A mi este tema me saca de mis cavales y se de lo que hablo porque aunque yo nunca he estado en un centro de menores, si tengo al menos 5 amigos que lo estuvieron, y todos tienen secuelas, la mas evidente es el odio a toda autoridad, otros no lo han superado y se han vuelto locos y otros han acabado mal, y todos eran gente de lo mas “normal” a la que una infancia injusta les ha jodido la vida.
Cuatro días de trabajo extenuante. Perfecto. La solución al gamberrismo callejero. Y el castigo más democrático e igualitario: el trabajo hace sudar al rico como al pobre, y el látigo le duele tanto a uno como a otro.
Null el que flipas eres tú porque vamos a ver aquí se habla de inmunidad jurídica, no de que los menores de edad estén exentos de que se comentan delitos o agresiones sobre su persona. De hecho se habla precisamente de eso de niños que “abusan” de los demás y que no reciben ningún castigo porque la ley los protege. La ignoracia tiene arreglo como bien has dicho pero la obcecación no la tiene así que lo tienes crudo.
¡Hombre! 4 dias es demasiado. Pero uno, le vendria bien a mas de uno
Las leyes se deben adaptar a las sociedades que deben regular, el problema es que queden obsoletas o se aprueban en momentos “críticos” o especialmente sensibles.
Os contaré de un plumazo lo que ocurre en Costa Rica al respecto de todo esto del castigo, la reinserción y la doctrina penal. Es tan patético que no se sabe si reir o llorar. Se ha dado tanto énfasis en el garantismo legal que el panorama general en materia de delincuencia está patas arriba: los delincuentes, gamberros y malvivientes de toda clase, sin importar edad, tienen a fin de cuentas más derechos y garantías que los ciudadanos honestos que han sido sus víctimas, y el pequeño porcentaje que recibe una condena penal como justa consecuencia de sus fechorías termina acudiendo a la cárcel (o al centro de reclusión de menores, según sea el caso) como el hijo de vecino que acude a un hotel o centro vacacional: sin necesidad alguna de trabajar, pasando las horas del día holgazaneando y, de paso, aprendiendo nuevas maldades de sus compañeros de celda más experimentados, tienen comida, ropa, servicios de salud, entretenimiento y hasta vida sexual garantizados, y todo a expensas de los impuestos que los demás pagamos.

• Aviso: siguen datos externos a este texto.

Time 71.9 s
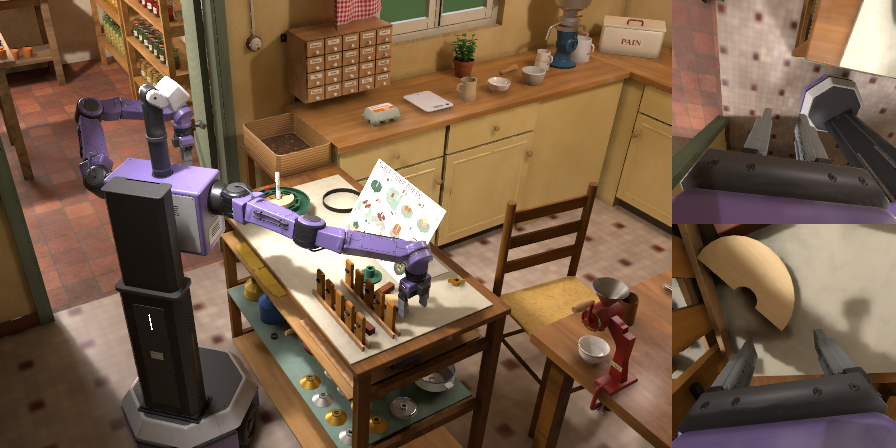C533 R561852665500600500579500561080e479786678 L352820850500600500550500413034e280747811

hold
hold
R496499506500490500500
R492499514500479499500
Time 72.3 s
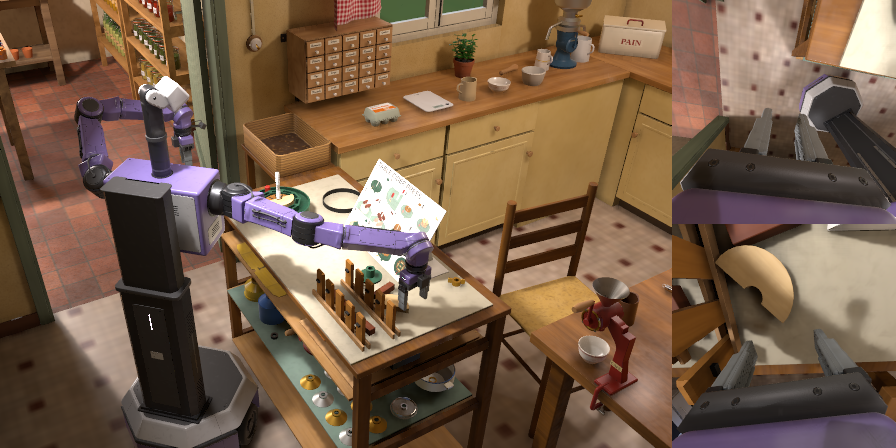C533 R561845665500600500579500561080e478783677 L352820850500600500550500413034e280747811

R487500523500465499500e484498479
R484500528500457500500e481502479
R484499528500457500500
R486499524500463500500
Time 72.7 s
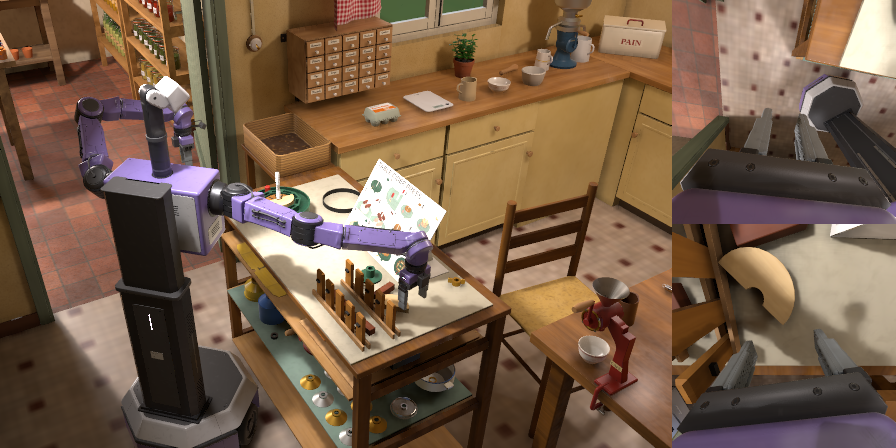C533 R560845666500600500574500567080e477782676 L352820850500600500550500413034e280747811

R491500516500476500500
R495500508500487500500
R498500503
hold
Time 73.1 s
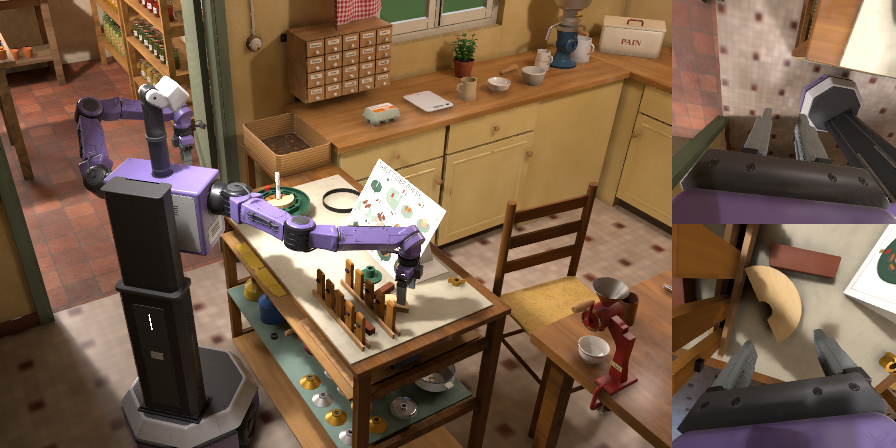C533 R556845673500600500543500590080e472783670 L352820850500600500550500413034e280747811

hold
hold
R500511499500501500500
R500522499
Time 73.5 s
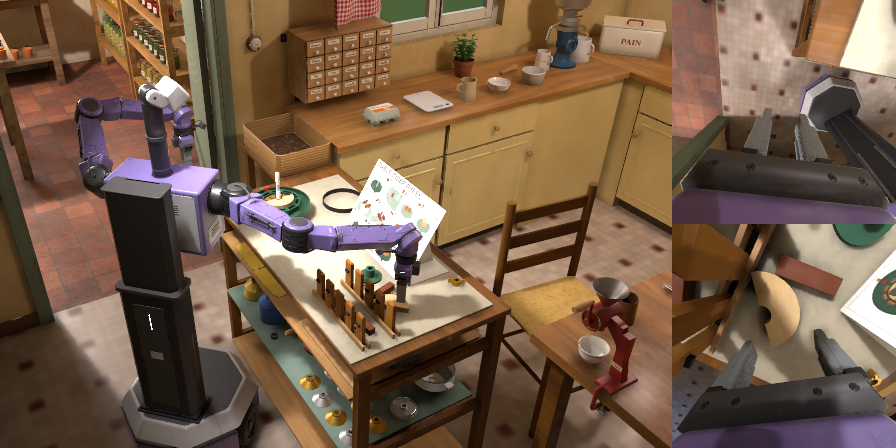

Y hay que ver cómo la mayoría de edad para actos antisociales es (en la práctica, que la teoría sigue soñando con el país color rosa de la princesita ingenuidad) cada día menor, que ahora pilláis asesinos y fascinerosos de gran calado en edades cada día más tiernas.
Por eso yo también digo que ni 0 ni 100. Reinserción social, sí, pero también consecuencias penales de peso para el delito. Y no creo que hacer trabajar a los que violentan el orden social, sean adultos o menores, sea una idea descabellada ni aberrante.